As you can see, aerodynamics is a complex thing. And making friends with her can be difficult, even with almost limitless resources. After all, even a tiny error in calculations can lead to an effect that is strictly opposite to what was expected. Yes, there are talented mechanics who can transform a car by fitting just a couple of strips, but, for the most part, all non-factory attachments rather enhance the appearance of the car, rather than its habits. Let's be honest: after all, we love with our eyes, and all the attributes of a real sports car will certainly force their owner to follow them with their eyes.
Front engine, front wheel drive
In such cars, all the power is concentrated in the front. To eliminate the negative effect of air masses, it is necessary to acquire a front splitter, which is often called a “bumper lip”.
Another useful part for creating downforce is a deflector on the bumper (also installed on the front of the car).
These two do enough to give the car extra downforce and reduce power loss.
Tesla Model S
The Tesla Model S is an electric car that changed the history of the auto industry, setting the entire automotive world on a new path. And all this thanks to the foresight of the company's head, Elon Musk, and designer Franz von Holzhausen, who developed a five-seater sedan with a drag coefficient of 0.24.
For comparison, in 2012 this value represented the overall world record for mass production cars.
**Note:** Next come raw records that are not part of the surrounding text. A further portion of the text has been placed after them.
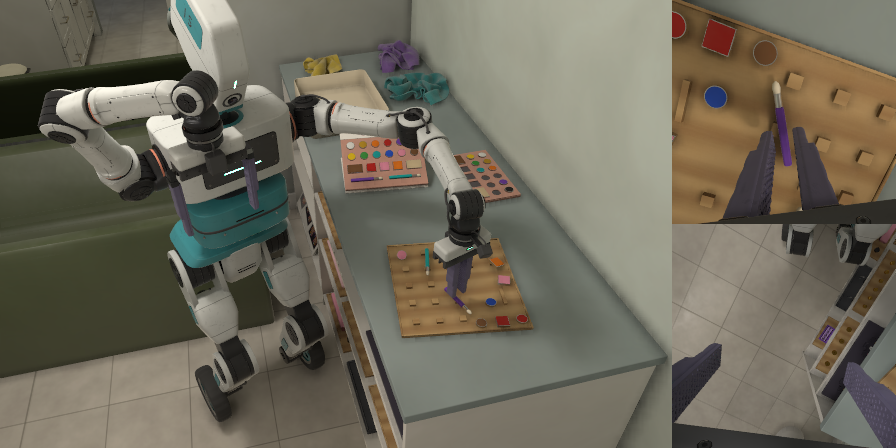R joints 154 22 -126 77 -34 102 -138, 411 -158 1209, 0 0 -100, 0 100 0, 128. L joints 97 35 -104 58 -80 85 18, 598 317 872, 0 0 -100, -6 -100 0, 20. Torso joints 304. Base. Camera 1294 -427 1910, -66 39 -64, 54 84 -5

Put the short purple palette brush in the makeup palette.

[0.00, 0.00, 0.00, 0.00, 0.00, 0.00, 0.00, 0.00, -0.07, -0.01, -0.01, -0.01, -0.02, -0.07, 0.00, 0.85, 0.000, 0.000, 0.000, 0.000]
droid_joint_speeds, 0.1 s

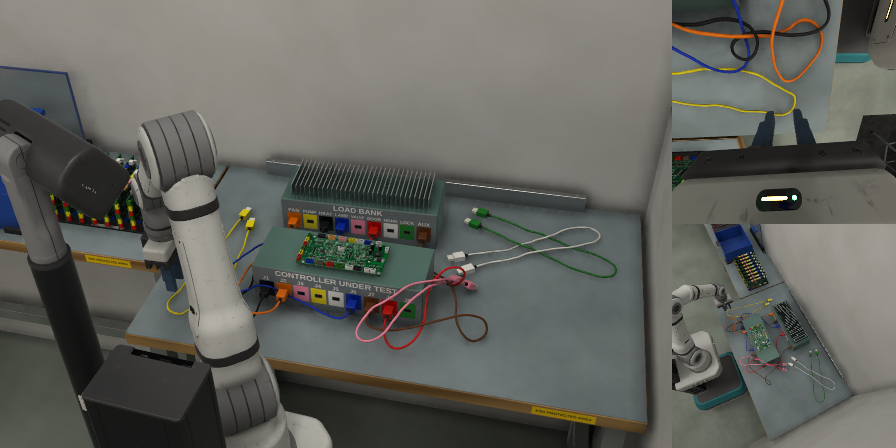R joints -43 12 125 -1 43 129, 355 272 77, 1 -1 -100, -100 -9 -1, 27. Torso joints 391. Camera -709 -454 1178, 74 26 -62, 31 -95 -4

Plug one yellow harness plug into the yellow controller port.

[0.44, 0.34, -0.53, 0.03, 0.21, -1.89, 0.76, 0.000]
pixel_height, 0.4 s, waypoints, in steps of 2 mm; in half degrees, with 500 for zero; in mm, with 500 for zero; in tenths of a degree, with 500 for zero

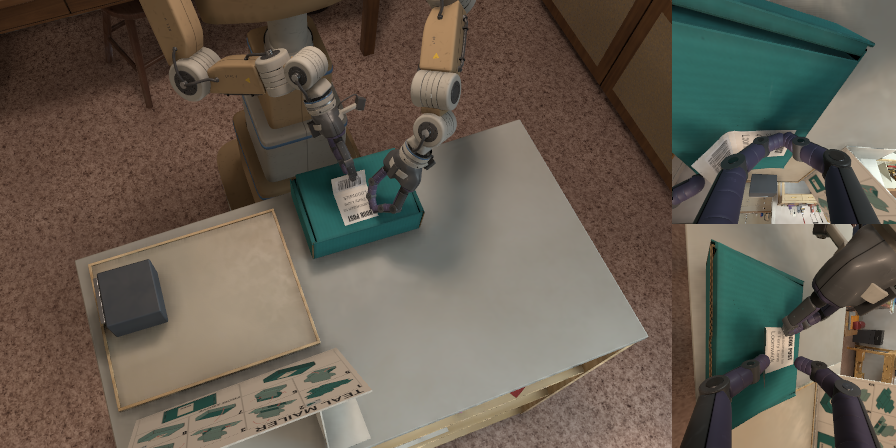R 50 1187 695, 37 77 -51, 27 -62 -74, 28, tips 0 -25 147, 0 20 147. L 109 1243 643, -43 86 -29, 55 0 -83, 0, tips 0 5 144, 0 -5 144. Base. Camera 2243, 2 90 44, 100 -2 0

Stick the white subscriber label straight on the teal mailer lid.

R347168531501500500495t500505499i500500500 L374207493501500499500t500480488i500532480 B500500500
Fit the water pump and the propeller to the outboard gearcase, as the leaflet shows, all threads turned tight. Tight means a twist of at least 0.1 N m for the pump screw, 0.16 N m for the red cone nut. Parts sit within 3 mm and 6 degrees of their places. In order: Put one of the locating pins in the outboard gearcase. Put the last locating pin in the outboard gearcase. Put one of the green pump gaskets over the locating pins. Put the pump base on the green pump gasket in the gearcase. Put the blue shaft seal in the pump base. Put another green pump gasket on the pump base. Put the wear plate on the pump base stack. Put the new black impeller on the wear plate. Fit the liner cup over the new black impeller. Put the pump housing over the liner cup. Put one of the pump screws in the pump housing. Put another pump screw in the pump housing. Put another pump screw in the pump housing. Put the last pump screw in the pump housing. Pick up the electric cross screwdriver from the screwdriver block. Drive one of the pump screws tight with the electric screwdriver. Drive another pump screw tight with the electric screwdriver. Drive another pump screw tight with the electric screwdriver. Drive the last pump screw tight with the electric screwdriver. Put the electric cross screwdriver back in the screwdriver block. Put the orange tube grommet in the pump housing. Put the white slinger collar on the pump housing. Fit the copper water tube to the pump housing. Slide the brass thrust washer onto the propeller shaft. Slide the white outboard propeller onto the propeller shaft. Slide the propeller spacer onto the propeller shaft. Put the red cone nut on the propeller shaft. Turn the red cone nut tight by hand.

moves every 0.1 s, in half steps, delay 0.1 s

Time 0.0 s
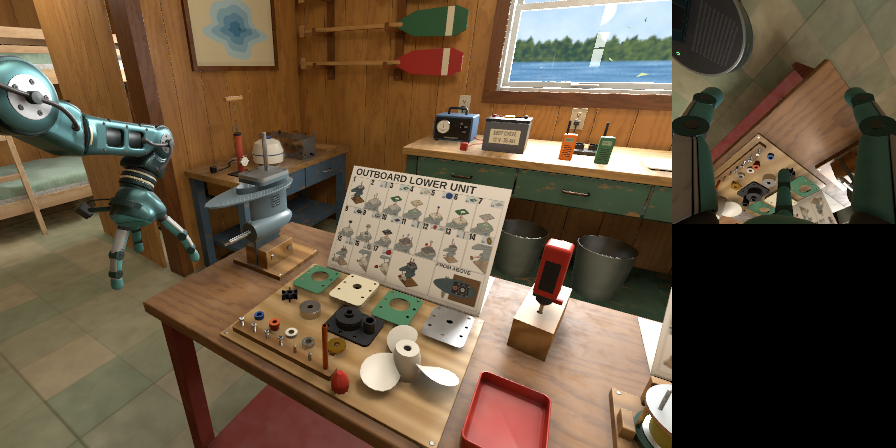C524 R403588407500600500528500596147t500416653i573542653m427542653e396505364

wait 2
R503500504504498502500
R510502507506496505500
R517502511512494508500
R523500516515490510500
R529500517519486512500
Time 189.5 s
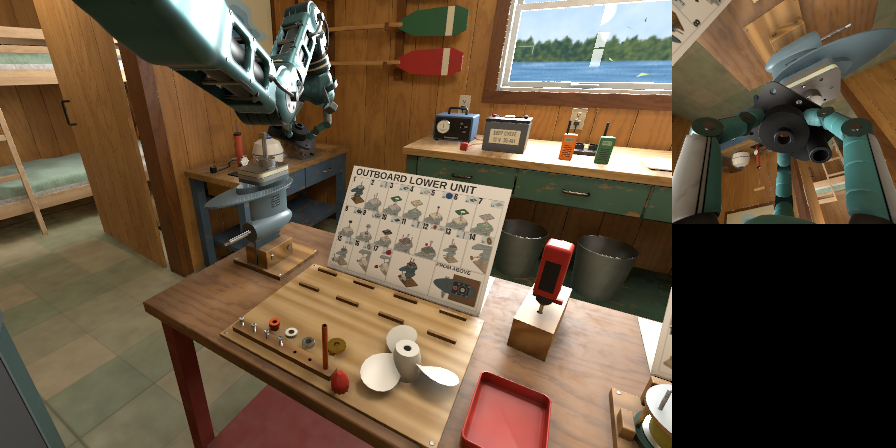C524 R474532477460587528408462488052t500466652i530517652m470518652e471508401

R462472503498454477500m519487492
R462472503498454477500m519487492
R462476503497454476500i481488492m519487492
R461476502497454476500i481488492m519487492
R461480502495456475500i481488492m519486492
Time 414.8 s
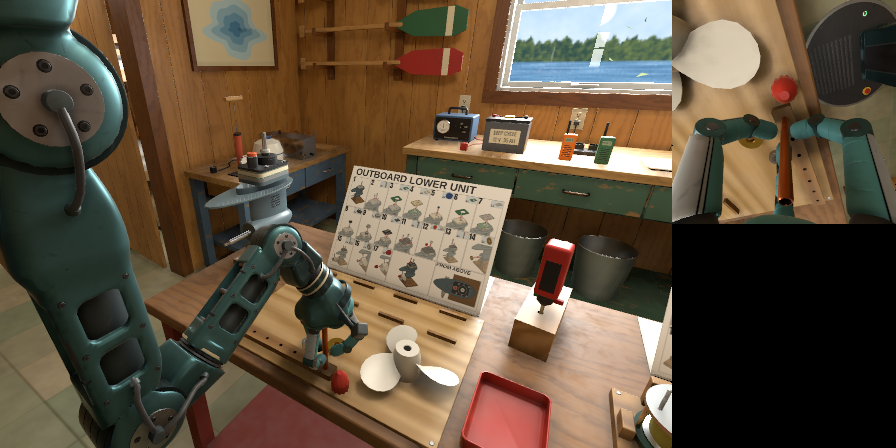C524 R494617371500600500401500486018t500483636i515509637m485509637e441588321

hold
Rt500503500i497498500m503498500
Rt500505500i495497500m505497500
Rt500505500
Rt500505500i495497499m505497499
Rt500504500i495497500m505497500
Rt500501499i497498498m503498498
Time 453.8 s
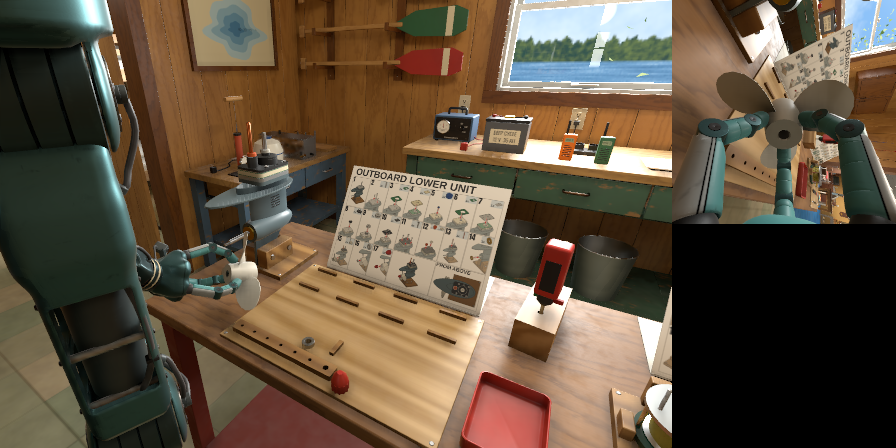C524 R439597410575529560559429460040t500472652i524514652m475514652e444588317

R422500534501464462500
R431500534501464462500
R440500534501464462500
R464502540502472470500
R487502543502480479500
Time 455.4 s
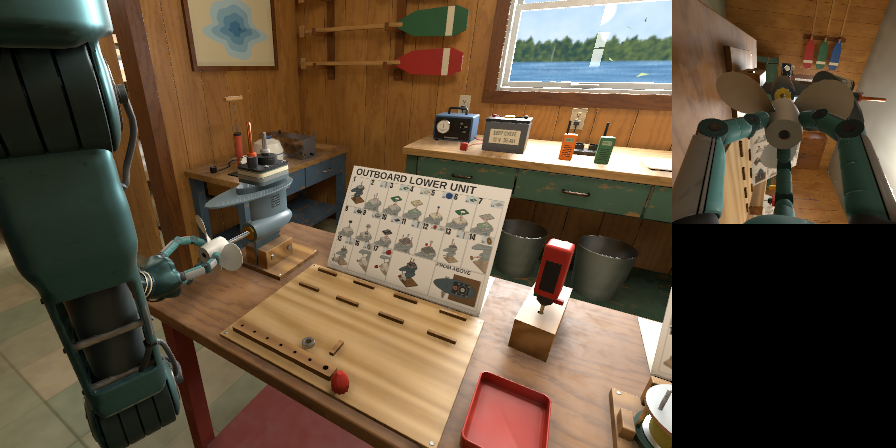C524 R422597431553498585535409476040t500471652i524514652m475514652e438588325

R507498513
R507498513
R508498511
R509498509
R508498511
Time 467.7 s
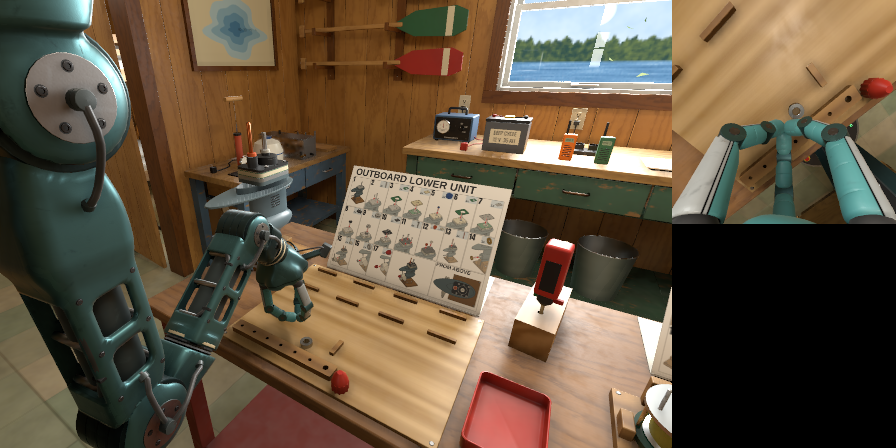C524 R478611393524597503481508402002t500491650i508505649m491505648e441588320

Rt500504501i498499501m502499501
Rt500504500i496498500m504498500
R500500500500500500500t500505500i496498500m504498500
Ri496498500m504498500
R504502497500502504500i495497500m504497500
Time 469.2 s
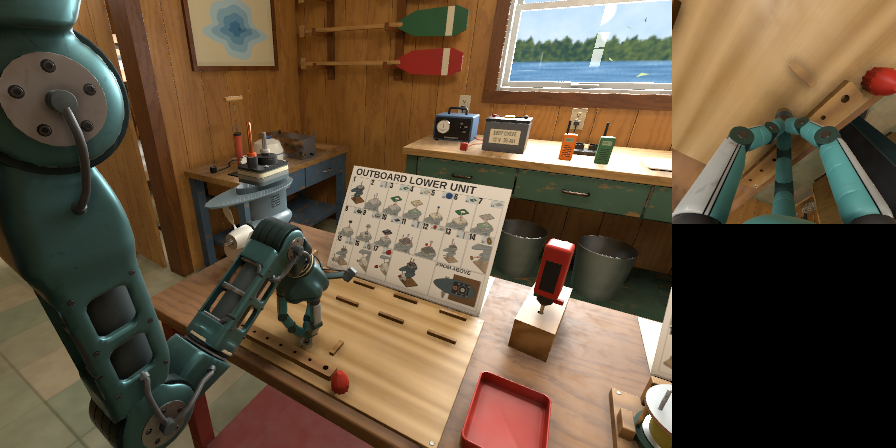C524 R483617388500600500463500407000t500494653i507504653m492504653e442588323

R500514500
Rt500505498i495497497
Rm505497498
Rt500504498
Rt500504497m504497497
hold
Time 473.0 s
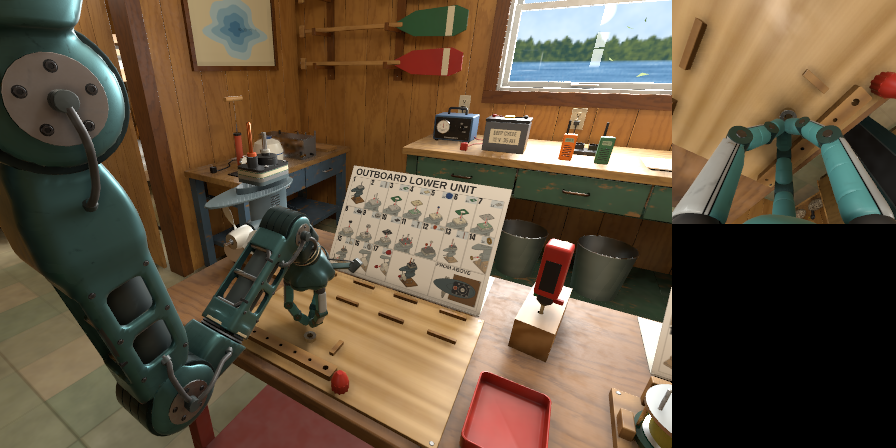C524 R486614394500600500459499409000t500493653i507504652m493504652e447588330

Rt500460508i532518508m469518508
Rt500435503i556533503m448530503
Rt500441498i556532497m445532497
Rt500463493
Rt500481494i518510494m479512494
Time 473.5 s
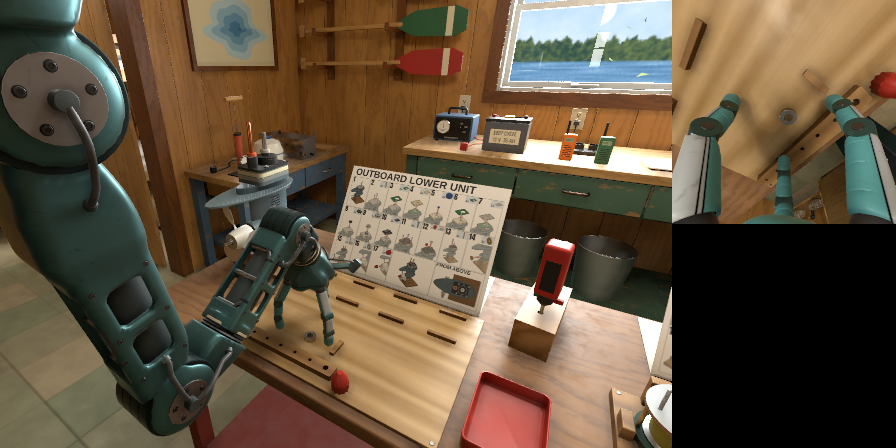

Mercedes S-Class cars had this coefficient. Thanks to the stunning body shape, Tesla cars can travel 400-500 kilometers in ideal conditions.
Audi 80
Audi, starting in the 1980s, began to set its own high standards for aerodynamic performance, imposing a new bar on other automakers. Thus, first the Audi 100 C3 was presented, which showed an air resistance coefficient of 0.30 cd in the wind tunnel, and then in 1986 the Audi 80 B3 (“barrel”) was presented, which showed a drag coefficient of 0.29. For reference: already in 1987, the new Opel Omega A model had an aerodynamic drag coefficient of 0.28. The 1980s can easily be called the decade of aerodynamics in the auto industry.